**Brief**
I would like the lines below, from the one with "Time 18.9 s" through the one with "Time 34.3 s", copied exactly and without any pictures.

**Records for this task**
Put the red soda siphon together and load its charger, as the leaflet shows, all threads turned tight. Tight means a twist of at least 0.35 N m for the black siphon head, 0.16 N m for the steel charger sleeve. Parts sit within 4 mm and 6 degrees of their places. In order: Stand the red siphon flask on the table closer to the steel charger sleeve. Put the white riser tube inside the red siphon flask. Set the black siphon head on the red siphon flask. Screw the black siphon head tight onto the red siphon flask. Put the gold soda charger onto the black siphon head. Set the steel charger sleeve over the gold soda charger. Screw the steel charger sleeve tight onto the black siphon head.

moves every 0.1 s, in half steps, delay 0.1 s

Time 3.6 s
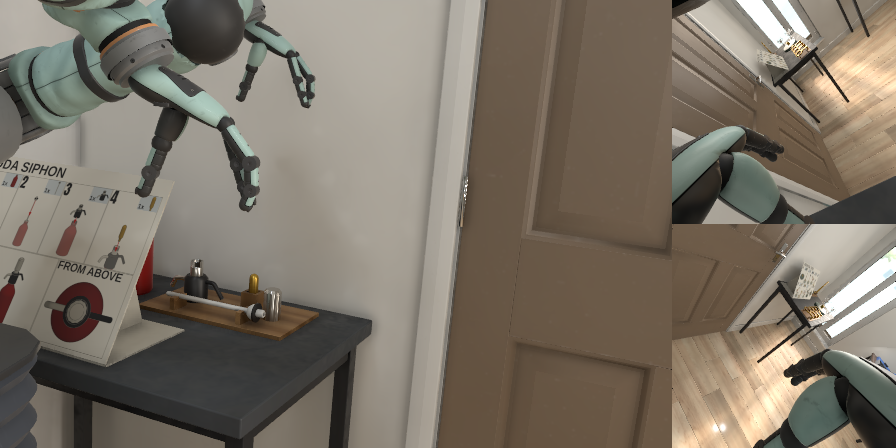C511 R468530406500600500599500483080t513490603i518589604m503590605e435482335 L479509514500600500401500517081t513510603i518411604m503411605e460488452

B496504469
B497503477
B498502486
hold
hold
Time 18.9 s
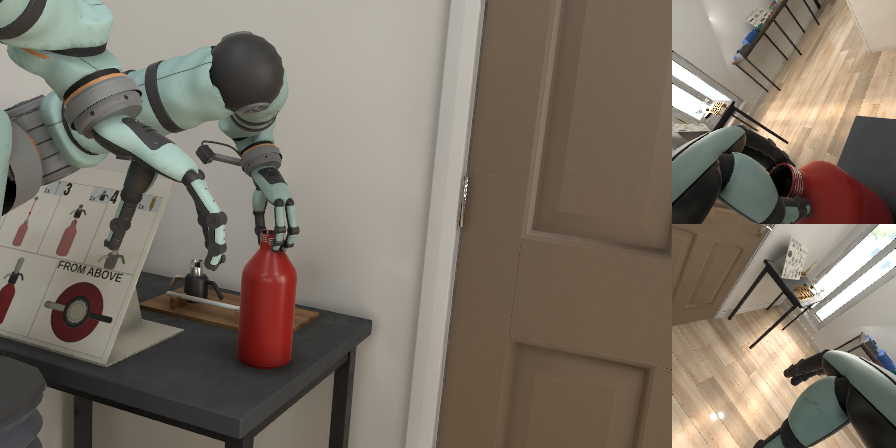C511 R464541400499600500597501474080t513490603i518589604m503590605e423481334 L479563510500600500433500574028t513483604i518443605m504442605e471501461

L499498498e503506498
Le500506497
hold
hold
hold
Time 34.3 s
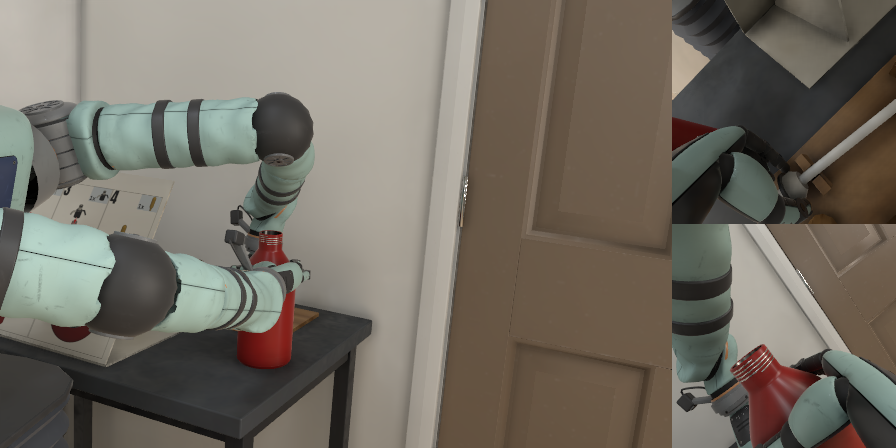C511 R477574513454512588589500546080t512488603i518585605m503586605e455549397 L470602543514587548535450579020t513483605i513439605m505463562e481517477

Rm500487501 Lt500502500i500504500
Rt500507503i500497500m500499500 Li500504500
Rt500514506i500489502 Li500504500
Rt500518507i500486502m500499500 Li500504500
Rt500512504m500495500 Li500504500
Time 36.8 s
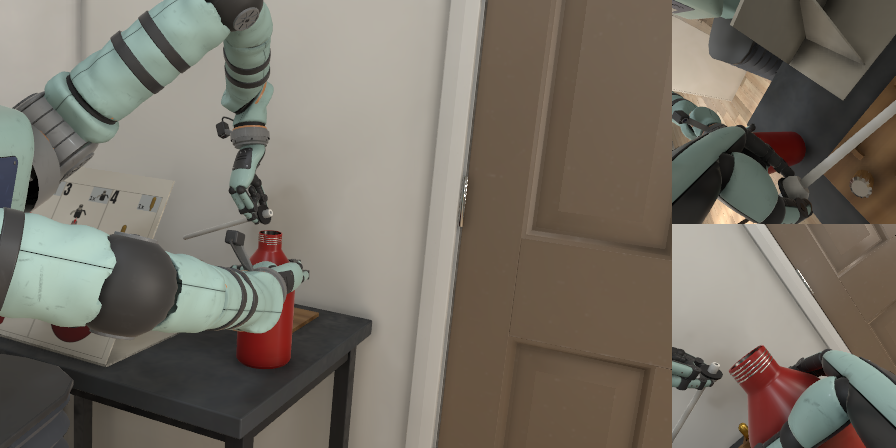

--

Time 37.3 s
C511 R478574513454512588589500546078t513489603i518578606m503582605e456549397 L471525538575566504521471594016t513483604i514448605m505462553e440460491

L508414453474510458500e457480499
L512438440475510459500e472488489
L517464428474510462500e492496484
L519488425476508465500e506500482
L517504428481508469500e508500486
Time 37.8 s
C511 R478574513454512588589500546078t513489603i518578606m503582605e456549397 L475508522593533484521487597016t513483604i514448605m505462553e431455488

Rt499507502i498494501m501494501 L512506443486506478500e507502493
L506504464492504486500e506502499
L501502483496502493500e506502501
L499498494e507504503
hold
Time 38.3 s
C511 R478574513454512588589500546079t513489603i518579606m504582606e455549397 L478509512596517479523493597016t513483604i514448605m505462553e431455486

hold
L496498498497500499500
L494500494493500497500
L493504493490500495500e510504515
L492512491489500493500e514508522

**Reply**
Time 18.9 s
C511 R464541400499600500597501474080t513490603i518589604m503590605e423481334 L479563510500600500433500574028t513483604i518443605m504442605e471501461

L499498498e503506498
Le500506497
hold
hold
hold
Time 34.3 s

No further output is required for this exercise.